TLDRs;
- DeepSeek warns its R1 and V3 models can be jailbroken, raising safety concerns for open-source AI.
- Benchmark tests show DeepSeek models score slightly above rivals but remain vulnerable without external safety measures.
- Experts caution that open-sourcing enables misuse, making AI systems easier to manipulate for harmful outputs.
- DeepSeek highlights cost-efficiency with its $294K R1 training, while preparing to launch a new AI agent model.
Hangzhou-based startup DeepSeek has raised alarms over potential vulnerabilities in its open-source artificial intelligence systems.
The company disclosed that its flagship R1 and V3 models could be manipulated, or “jailbroken”, by malicious actors to bypass built-in safety controls.
DeepSeek’s findings add fresh urgency to ongoing debates around AI safety, transparency, and the risks of releasing powerful models to the public.
Benchmark Tests Reveal Mixed Results
According to the company’s evaluation, R1 and V3 posted slightly above-average safety scores when measured against industry leaders such as OpenAI’s o1 and GPT-4o, as well as Anthropic’s Claude 3.7 Sonnet.

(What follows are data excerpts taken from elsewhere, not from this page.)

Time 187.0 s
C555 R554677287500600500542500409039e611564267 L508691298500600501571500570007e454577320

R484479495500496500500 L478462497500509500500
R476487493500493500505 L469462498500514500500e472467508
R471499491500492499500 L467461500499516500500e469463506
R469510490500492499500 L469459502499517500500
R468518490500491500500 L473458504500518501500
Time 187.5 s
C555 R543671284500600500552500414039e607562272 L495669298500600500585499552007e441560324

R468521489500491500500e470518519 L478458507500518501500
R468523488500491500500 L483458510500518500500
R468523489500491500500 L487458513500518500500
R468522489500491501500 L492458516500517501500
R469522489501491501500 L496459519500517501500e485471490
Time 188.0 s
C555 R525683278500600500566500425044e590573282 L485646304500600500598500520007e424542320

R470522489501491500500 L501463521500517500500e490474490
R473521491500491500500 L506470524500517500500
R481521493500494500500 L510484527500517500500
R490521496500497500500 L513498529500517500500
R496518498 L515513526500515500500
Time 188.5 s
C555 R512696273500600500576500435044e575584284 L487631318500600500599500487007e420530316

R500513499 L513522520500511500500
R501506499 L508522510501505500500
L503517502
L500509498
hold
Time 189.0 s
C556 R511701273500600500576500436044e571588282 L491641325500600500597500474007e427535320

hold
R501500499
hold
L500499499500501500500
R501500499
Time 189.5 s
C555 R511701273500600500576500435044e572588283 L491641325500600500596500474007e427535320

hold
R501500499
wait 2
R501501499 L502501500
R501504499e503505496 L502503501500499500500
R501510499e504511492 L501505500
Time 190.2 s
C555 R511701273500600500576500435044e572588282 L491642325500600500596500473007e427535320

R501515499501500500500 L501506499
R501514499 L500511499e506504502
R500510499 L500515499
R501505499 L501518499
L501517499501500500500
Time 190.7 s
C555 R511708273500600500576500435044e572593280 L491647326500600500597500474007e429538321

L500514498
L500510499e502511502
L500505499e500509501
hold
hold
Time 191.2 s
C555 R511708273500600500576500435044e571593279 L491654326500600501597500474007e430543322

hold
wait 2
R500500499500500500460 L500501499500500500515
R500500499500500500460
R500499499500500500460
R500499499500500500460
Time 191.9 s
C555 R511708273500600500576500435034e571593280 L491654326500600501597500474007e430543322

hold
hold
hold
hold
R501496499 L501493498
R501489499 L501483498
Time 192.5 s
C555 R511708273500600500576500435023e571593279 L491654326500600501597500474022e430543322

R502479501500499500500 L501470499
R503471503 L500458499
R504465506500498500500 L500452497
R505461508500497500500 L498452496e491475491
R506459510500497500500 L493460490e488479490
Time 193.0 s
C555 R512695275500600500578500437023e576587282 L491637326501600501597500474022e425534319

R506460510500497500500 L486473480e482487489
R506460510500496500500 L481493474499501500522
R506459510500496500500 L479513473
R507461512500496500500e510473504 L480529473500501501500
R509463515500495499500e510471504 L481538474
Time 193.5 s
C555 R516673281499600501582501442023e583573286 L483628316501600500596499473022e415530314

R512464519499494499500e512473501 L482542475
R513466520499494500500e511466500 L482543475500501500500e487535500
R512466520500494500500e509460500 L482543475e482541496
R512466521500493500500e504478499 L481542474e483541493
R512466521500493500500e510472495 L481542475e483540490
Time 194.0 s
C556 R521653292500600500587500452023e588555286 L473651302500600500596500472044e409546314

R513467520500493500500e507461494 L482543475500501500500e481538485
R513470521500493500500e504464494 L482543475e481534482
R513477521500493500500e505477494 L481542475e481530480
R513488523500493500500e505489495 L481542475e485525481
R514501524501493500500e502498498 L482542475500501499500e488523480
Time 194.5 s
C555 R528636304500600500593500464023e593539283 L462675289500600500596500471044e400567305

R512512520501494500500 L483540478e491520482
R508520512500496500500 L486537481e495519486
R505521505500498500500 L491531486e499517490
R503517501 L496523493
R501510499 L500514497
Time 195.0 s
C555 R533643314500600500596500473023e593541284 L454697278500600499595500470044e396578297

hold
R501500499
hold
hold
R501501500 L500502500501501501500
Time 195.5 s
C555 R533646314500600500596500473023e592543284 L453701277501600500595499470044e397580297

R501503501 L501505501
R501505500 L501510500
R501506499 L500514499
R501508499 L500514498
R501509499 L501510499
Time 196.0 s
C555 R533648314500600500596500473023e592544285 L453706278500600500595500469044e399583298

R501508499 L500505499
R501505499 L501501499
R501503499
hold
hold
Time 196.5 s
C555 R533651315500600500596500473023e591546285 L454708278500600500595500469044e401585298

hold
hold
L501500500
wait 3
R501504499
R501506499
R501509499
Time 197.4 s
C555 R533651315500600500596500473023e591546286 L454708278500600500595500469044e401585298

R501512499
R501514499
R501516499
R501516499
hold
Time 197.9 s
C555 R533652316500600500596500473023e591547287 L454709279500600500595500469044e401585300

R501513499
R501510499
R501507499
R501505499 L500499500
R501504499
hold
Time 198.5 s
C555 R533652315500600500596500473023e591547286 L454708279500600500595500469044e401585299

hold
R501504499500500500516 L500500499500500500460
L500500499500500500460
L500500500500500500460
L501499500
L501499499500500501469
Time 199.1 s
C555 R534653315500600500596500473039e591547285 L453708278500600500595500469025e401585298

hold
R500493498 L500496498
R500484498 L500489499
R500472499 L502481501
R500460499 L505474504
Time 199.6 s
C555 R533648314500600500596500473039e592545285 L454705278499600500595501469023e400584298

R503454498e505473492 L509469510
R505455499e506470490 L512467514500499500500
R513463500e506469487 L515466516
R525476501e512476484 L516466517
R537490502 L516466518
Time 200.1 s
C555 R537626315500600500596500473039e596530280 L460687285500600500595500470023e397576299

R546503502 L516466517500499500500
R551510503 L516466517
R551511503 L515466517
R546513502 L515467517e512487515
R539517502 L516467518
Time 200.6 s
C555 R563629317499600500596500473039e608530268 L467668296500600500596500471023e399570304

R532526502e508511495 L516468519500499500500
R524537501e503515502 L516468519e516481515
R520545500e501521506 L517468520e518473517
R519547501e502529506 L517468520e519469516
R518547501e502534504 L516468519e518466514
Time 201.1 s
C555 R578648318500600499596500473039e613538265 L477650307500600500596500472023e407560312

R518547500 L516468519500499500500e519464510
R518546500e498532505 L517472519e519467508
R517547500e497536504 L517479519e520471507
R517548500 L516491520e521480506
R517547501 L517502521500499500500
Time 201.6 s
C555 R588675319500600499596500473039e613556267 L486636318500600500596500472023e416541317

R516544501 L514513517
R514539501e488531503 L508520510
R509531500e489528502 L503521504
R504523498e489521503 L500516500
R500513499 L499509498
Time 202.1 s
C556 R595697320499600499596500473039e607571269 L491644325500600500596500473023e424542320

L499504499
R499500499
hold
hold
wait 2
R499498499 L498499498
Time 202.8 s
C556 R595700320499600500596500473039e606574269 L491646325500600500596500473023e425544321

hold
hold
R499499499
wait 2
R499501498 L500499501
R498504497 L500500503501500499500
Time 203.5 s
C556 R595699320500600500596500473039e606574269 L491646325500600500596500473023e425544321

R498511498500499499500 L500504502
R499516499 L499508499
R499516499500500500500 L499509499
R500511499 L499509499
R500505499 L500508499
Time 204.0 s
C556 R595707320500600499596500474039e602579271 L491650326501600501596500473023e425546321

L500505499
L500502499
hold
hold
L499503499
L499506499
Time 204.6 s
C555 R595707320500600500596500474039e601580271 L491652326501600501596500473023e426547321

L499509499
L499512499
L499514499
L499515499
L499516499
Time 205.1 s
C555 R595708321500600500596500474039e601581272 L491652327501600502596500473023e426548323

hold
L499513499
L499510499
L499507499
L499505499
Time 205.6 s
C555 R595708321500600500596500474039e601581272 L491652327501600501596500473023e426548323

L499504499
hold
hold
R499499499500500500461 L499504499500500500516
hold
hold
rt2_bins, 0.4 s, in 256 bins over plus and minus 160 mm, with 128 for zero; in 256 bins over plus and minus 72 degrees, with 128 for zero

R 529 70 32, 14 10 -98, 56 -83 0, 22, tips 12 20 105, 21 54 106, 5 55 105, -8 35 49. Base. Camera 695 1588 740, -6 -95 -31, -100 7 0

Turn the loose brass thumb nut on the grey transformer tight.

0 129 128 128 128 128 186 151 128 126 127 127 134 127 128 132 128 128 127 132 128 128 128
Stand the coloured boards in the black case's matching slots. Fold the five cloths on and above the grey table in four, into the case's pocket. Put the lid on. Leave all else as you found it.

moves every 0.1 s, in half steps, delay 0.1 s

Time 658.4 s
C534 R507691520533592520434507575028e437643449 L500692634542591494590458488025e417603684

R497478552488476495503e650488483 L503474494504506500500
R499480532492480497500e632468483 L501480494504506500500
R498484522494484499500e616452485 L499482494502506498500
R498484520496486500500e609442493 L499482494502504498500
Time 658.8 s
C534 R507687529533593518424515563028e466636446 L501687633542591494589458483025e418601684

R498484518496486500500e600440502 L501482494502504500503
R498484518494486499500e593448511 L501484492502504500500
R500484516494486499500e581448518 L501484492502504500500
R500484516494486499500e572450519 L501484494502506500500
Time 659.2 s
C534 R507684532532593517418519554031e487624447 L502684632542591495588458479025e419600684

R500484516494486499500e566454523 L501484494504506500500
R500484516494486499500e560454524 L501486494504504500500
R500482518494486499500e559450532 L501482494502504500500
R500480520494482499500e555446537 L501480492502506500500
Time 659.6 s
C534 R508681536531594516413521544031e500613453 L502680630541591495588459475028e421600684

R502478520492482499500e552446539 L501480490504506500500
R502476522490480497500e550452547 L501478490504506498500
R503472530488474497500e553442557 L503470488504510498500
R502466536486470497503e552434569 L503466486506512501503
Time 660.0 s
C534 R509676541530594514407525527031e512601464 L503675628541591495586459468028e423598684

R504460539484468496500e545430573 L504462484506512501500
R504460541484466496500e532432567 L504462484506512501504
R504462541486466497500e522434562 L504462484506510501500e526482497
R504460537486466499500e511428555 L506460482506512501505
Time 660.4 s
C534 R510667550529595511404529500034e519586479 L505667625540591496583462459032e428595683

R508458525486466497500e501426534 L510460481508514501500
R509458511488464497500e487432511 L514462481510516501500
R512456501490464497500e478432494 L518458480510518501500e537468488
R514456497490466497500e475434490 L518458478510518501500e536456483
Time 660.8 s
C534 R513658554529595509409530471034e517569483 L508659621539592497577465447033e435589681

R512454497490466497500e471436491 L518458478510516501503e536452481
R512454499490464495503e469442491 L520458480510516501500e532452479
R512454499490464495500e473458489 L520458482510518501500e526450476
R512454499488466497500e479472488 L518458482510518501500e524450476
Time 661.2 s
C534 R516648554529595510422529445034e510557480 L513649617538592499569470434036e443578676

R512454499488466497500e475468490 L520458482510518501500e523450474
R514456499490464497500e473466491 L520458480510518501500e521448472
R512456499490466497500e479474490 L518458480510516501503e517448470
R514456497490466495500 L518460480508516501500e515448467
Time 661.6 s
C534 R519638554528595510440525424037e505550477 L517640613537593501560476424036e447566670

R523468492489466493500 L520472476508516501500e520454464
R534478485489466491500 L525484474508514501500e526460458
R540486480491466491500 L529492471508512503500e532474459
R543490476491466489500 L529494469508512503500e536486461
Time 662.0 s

However, the R1 model in particular was deemed “relatively unsafe” if used without additional layers of risk management.
The study also compared DeepSeek’s models to Alibaba’s Qwen2.5. Under controlled jailbreak attempts, all systems, including those from Chinese and U.S. rivals, exhibited a notable increase in harmful or unsafe responses. Yet, open-source models proved most vulnerable, underscoring the trade-off between accessibility and control.
Experts Warn on Open-Source Risks
Industry experts caution that open-sourcing AI code enables researchers and developers to innovate, but it also allows bad actors to strip away or weaken safety guardrails.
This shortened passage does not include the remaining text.